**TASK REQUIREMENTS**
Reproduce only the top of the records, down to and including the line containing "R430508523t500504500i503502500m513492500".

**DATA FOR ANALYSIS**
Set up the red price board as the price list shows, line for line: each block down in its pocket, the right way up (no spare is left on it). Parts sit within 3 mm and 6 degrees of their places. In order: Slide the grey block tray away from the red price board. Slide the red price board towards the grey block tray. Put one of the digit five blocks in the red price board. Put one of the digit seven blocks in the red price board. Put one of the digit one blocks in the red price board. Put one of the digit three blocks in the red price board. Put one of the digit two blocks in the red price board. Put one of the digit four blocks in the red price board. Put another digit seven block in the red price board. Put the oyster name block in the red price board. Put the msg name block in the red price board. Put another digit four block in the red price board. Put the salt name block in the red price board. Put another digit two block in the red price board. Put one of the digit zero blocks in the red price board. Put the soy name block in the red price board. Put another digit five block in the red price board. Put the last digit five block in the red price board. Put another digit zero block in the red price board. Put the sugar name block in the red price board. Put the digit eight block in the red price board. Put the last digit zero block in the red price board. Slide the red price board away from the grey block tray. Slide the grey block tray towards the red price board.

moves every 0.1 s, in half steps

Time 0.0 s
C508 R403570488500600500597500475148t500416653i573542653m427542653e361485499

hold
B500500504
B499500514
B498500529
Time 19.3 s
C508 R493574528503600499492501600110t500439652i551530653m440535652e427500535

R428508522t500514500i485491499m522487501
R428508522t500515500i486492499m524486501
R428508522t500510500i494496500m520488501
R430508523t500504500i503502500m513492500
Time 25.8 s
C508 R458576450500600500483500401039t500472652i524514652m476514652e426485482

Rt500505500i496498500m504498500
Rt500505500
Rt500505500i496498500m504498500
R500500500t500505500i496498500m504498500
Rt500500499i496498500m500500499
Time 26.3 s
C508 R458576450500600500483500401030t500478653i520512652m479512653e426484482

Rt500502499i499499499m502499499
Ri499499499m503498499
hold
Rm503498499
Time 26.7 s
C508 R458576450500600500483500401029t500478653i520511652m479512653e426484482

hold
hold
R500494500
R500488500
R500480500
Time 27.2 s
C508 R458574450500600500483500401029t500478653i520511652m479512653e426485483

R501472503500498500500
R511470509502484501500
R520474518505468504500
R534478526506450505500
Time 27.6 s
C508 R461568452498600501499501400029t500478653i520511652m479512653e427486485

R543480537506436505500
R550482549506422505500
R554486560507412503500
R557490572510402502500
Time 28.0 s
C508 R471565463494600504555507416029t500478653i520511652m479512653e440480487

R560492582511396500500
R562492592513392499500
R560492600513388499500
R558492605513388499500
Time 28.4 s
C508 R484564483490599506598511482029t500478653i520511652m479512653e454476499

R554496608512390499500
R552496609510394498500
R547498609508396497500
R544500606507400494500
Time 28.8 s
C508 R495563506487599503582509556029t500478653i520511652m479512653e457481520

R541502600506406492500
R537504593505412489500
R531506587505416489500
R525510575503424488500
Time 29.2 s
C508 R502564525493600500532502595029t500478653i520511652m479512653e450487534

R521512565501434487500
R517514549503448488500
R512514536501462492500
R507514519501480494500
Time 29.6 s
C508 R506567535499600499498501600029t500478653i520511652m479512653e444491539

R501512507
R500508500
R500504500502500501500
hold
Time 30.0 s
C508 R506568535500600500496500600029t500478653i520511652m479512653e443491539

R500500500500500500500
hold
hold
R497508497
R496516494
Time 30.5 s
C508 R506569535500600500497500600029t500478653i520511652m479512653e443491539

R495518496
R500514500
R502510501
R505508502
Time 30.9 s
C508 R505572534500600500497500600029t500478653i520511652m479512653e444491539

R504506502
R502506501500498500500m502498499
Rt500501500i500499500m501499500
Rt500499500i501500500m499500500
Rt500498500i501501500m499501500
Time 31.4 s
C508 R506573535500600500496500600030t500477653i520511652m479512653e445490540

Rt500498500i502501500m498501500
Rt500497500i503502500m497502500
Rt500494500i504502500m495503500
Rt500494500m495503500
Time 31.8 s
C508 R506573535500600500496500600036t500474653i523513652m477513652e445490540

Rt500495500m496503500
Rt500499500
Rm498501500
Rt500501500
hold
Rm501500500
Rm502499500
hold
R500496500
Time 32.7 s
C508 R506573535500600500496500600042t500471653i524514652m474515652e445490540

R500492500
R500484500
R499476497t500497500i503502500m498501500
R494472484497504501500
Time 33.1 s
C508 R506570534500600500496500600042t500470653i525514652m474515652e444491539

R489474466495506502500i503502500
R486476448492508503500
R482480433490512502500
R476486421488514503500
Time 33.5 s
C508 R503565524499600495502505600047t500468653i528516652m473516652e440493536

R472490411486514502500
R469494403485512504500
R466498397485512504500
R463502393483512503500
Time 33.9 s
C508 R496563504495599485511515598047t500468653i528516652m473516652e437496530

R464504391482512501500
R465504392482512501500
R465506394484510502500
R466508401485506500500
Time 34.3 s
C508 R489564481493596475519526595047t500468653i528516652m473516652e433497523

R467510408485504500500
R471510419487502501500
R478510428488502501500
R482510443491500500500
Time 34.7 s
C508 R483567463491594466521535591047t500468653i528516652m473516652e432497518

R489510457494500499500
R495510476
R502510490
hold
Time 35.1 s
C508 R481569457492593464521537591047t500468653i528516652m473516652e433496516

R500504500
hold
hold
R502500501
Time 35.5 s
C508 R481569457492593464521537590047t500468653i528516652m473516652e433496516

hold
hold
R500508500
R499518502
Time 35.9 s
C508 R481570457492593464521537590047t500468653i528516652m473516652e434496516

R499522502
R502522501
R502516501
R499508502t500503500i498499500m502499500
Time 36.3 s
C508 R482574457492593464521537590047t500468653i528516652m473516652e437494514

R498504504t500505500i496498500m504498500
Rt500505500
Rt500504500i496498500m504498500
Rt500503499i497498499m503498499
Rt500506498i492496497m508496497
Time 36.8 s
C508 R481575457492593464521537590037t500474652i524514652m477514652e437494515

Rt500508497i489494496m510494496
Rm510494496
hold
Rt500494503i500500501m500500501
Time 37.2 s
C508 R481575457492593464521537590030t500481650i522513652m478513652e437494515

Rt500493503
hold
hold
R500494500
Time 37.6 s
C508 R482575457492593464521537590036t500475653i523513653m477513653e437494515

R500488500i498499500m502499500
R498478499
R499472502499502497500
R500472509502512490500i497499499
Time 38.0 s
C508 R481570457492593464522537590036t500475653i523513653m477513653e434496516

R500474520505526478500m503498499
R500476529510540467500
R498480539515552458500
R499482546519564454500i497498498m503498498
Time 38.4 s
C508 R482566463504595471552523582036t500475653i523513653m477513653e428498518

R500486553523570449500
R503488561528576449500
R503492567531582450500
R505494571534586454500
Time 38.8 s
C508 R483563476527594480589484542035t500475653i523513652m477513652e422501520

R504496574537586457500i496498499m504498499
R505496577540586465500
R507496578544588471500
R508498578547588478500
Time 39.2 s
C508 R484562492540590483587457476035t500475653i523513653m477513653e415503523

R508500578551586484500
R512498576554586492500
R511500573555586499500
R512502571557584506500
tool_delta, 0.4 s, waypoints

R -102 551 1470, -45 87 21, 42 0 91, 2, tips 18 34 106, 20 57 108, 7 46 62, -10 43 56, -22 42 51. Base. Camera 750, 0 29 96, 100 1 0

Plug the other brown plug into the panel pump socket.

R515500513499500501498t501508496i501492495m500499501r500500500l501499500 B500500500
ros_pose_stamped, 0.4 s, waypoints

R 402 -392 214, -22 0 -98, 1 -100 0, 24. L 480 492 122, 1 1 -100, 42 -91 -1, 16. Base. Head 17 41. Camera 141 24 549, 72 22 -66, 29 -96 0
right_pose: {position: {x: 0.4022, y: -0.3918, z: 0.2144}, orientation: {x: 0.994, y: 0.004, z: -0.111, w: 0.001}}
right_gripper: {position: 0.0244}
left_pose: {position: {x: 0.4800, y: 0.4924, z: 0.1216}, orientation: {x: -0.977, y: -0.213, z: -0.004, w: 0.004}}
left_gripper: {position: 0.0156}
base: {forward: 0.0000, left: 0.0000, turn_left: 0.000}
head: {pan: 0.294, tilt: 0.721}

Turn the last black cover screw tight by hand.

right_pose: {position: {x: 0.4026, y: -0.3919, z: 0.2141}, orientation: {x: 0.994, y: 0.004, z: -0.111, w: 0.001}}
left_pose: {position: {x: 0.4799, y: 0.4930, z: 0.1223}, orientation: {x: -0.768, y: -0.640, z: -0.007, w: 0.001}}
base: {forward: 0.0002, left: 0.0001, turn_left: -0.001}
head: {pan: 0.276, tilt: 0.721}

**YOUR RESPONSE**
Set up the red price board as the price list shows, line for line: each block down in its pocket, the right way up (no spare is left on it). Parts sit within 3 mm and 6 degrees of their places. In order: Slide the grey block tray away from the red price board. Slide the red price board towards the grey block tray. Put one of the digit five blocks in the red price board. Put one of the digit seven blocks in the red price board. Put one of the digit one blocks in the red price board. Put one of the digit three blocks in the red price board. Put one of the digit two blocks in the red price board. Put one of the digit four blocks in the red price board. Put another digit seven block in the red price board. Put the oyster name block in the red price board. Put the msg name block in the red price board. Put another digit four block in the red price board. Put the salt name block in the red price board. Put another digit two block in the red price board. Put one of the digit zero blocks in the red price board. Put the soy name block in the red price board. Put another digit five block in the red price board. Put the last digit five block in the red price board. Put another digit zero block in the red price board. Put the sugar name block in the red price board. Put the digit eight block in the red price board. Put the last digit zero block in the red price board. Slide the red price board away from the grey block tray. Slide the grey block tray towards the red price board.

moves every 0.1 s, in half steps

Time 0.0 s
C508 R403570488500600500597500475148t500416653i573542653m427542653e361485499

hold
B500500504
B499500514
B498500529
Time 19.3 s
C508 R493574528503600499492501600110t500439652i551530653m440535652e427500535

R428508522t500514500i485491499m522487501
R428508522t500515500i486492499m524486501
R428508522t500510500i494496500m520488501
R430508523t500504500i503502500m513492500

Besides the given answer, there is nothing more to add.